Phidippus sp. from the AAS 2015 after meeting trip.
Arachnolingua uses the notion of a narrative as a container of claims relating to a set of ordered events and their associated individual organisms and substrates. In simpler words, a set of actions that make a story because they have an order. It is important to be able to talk about narratives in the natural history/ethogram context because narrative descriptions are common. They are different than statements about types (e.g., colors of body parts of particular species) because they are about individuals and the events that those individuals participate in.
There is surprisingly little in large set of OBO vocabularies that captures this sort of data. There are classes for ordered series of actions when considered as plans (e.g., plan specification and planned process). The first of this is a directive information content entity that specifies a plan and has subclasses such as algorithm, software, programming language and study design. As a directive, it might denote or describe a class of processes that would realize the out come of the plan, but that’s different from describing what actually happened in particular circumstances at a particular time with particular actors. The second is a process that results from the execution of a plan specification. The second class is something that might be denoted by a narrative, for example a description of what happened when a plan failed.

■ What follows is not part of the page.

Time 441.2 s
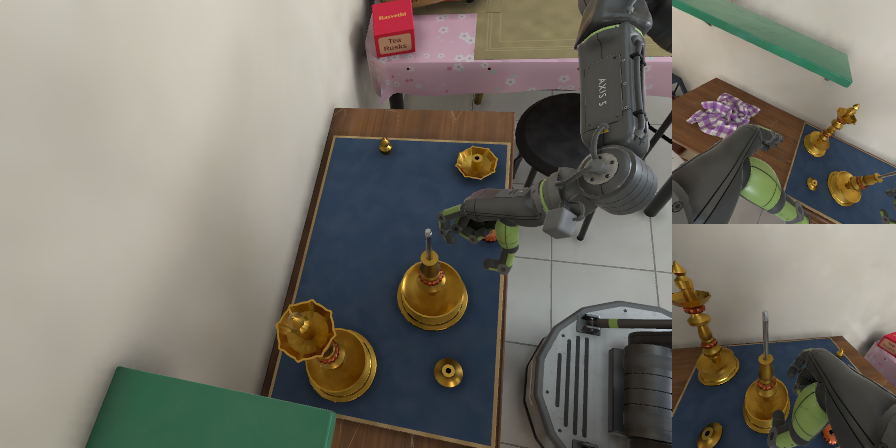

There is a class ‘narrative_object‘ in the information artifact ontology. It is a subclass of information content entity and is defined as a set of propositions. That’s well and good, but there is no notion of participants or more importantly that these propositions have any sort of (temporal). However, I am inclined to go with this as it is at least the right sort of thing and will serve as an over abstracted umbrella classes for narrative individuals as they are defined in arachnolingua. It would be better to subclass this to include ordering and the idea of individuals filling roles, but it will do for now. I really don’t want to start introducing new classes for this sort of thing if I can possibly avoid it. Ideally, Arachnolingua wouldn’t have to introduce any classes, but the process of finding OBO homes for needed classes, especially in situations where term brokerage support or even active curation is unavailable will eventually force my hand on this. But narrative_object will do for now.
Final note: If you look at the editor notes for this term, Larry Hunter thinks this term isn’t useful and should be replaced by textual entity and figure. He’s half right – it doesn’t provide much more than textual entity, but the way to fix it is to reduce the granularity, not scrap it. Textual entity may be a more proper superclass for arachnolingua claims than information content entity, but as such, it fails to distinguish claims at the class level from claims about individuals and their events.